Kapitalist sistem ve işgalci devletler milliyetçilik, cinsiyetçilik, şiddet, kölelik, militarizm zihniyeti ve kültürünü barındıran binlerce sinema ve dizi filmleri yaparak bu alanı toplumu ve halkı teslim almak amaçlı kullanmaktadır.
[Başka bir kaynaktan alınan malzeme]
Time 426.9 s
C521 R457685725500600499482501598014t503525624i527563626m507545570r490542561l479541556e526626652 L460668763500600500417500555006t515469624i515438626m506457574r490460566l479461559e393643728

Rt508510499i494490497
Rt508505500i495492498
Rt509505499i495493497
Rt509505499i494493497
Konferansımız bu anlayışlarla mücadelede güçlü bir çalışma ve örgütleme perspektifini açığa çıkarmış, özgür yaşam ve demokratik toplum hakikatini işleyen sineme ve dizi film çalışmalarının yapılmasını önümüzdeki dönemin önemli bir görevi olarak TEV-ÇAND’ın önüne koymuş ve bununla bağlantılı olarak bir Sinema Çalıştayı'nın yapılmasını, sinema ve oyunculuk boyutuyla eğitim ve akademik çalışmaların geliştirilmesini karar altına almıştır.
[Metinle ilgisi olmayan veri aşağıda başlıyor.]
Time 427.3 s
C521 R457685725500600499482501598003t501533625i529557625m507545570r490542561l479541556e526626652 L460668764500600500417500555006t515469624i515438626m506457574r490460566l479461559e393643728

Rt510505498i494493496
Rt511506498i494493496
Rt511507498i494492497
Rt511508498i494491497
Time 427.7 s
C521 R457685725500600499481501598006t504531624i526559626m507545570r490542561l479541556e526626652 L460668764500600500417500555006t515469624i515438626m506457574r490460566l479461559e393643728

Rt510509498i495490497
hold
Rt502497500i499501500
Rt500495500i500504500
Modern dans adı altında Kürt otantik folklorunu öz değerlerinden uzaklaştıran ve yabancılaştıran anlayışlara karşı mücadele edilmesini belirten konferansımız Kürdistan'ın bütün folklorik ve kültürel değerlerin geliştirerek geleceğe taşırılmasını kararlaştırmış, bu temelde bütün herkesi bu göreve sahip çıkmaya çağırmıştır.

Kürt şair, şarkıcı, ozan ve sanatçıların ürünlerine kültür ve sanat alanından sahip çıkılması ve Kürt halkının toplumsal değerlerini temsil eden ve hayatlarını kaybeden aydın ve sanatçılar için kültürel ve sanatsal anma programlarının yapılması. Toplumun tarihsel mirası ve eserlerin tanıtılması ve korunması için çeşitli sanatsal çalışmaların yapılmasını kararlaştırmıştır. Bu anlamda 2. Kürt Ulusal Kültür Sanat konferansının yapılmasını karar altına almıştır.

TEV- ÇAND 7. Konferansımız kültür-sanat çalışmalarımız açısından birçok soruna cevap olabilecek ve çalışmada başarı yaratacak önemli ve tarihi kararlar almış kültür sanat hareketimizin mücadele ve örgütleme perspektifini bir kez daha netleştirmiştir. Bu anlamda ‘Emê bi rihê şoreşgeri çanda û hunera netewa demokratik misoger bikin’ şiarı ekseninde mücadeleyi yükselterek başarı ve zafere yürüme kararlaşmasını ve iddiasını güçlü bir biçimde ortaya koymuştur. Hareket olarak içinde olduğumuz bu önemli ve kritik döneminde kahraman şehitlerimizin anısına büyük bir bağlılıkla gerçekleşen TEV-ÇAND 7. Konferansımız başarılı bir şekilde tamamlanmıştır. Bu temelde bir kez daha sosyalist, devrimci sanat emekçileri başta olmak üzere tüm yurtsever, demokratik kesimleri sömürgeci, faşist güçlere karşı mücadelede birleşmeye çağırıyoruz. Başarıyla gerçekleşen Konferansımız tüm kültür-sanat çalışanlarına ve halkımıza kutlu olsun diyoruz.”